REPUBLIKA.CO.ID, JAKARTA – World Health Organization (WHO) memprediksi angka gangguan pendengaran di dunia akan terus meningkat dari tahun ke tahun. Jika tidak ada tindakan masif, penderita gangguan pendengaran bisa mencapai 630 juta jiwa pada tahun 2030, meningkat hampir 144 juta dari tahun 2018 yang mencapai 466 juta jiwa penderita.
Bagaimana kondisinya di Indonesia?
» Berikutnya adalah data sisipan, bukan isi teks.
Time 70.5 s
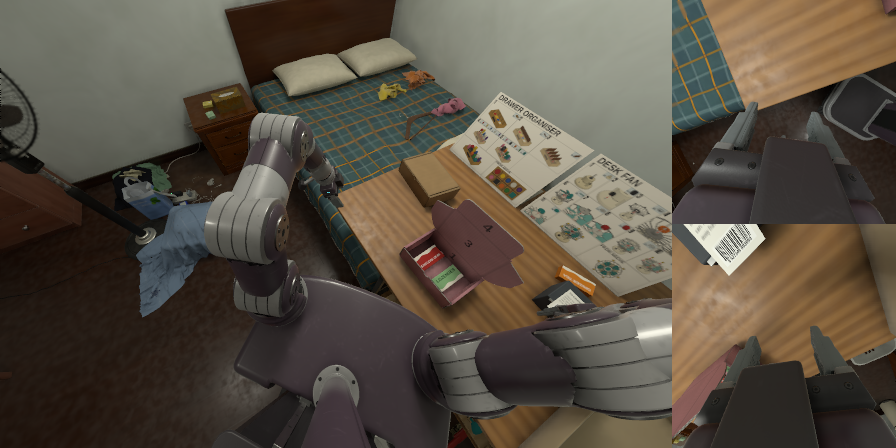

Dr Hably Warganegara SpTHT-KL mengatakan, salah satu gangguan pendengaran yang potensial terjadi di wilayah tropis seperti Indonesia bersumber dari keberadaan serumen atau kotoran telinga.
Menurut Halby, satu di antara 10 bayi di Indonesia dipastikan serumennya bermasalah. Sementara itu, satu di antara 20 orang dewasa juga mengalami masalah serumen.
"Kalau serumennya padat, kering, dan keras itu dipastikan tidak normal," jelas dokter spesialis telinga, hidung, tenggorok-bedah kepala dan leher dari RS Pondok Indah di Menteng Jakarta, Rabu (27/2).
Halby mengungkapkan, hidup di iklim tropis, masyarakat Indonesia lebih banyak terpapar debu. Alhasil, kotoran telinganya lebih banyak.
Kondisi tersebut juga diperparah dengan banyak orang yang memiliki sugesti untuk membersihkan kotoran telinga hampir setiap hari. Padahal, hal itu malah menimbulkan gangguan pendengaran.
Hably mengingatkan, kotoran telinga tidak boleh sembarangan dibersihkan dengan cotton bud atau ear candle. Penggunaan kapas korek kuping atau lilin telinga dikhawatirkan akan mendorong serumen semakin ke dalam, alih-alih mengeluarkannya.
Lantas, kapan sebaiknya menggunakan cotton bud? Menurut Halby, telinga dapat dibersihkan dengan korek kuping ketika terasa mengganggu atau gatal.
"Asal membersihkannya hanya di area sepertiga bagian luar liang telinga,” kata Hably.
Bahaya mengorek kuping dengan cotton bud.
Serumen diproduksi dari kelenjar sebasea, kelenjar seruminosa, epitel kulit yang terlepasm dan partikel debu. Serumen dibagi atas dua tipem yaitu tipe basah dan tipe kering.
Serumen tipe kering bisa jadi lunak ataupun keras. Serumen tipe kering akan tampak berkeping-keping, berwarna kuning emas, dan berkeratin skuamosa.
Serumen tipe lunak lebih sering ditemukan pada anak-anak, sedangkan tipe keras lebih sering pada dewasa. Hably pun mengimbau agar setiap orang tua memiliki pengetahuan yang cukup terhadap jenis dan cara menangani serumen sehingga bisa melakukan deteksi dini.
"Orang tua harus cermat untuk segera memeriksa bayi ke dokter. Jangan tunggu bayi lebih berumur untuk melakukannya,” kata Hably.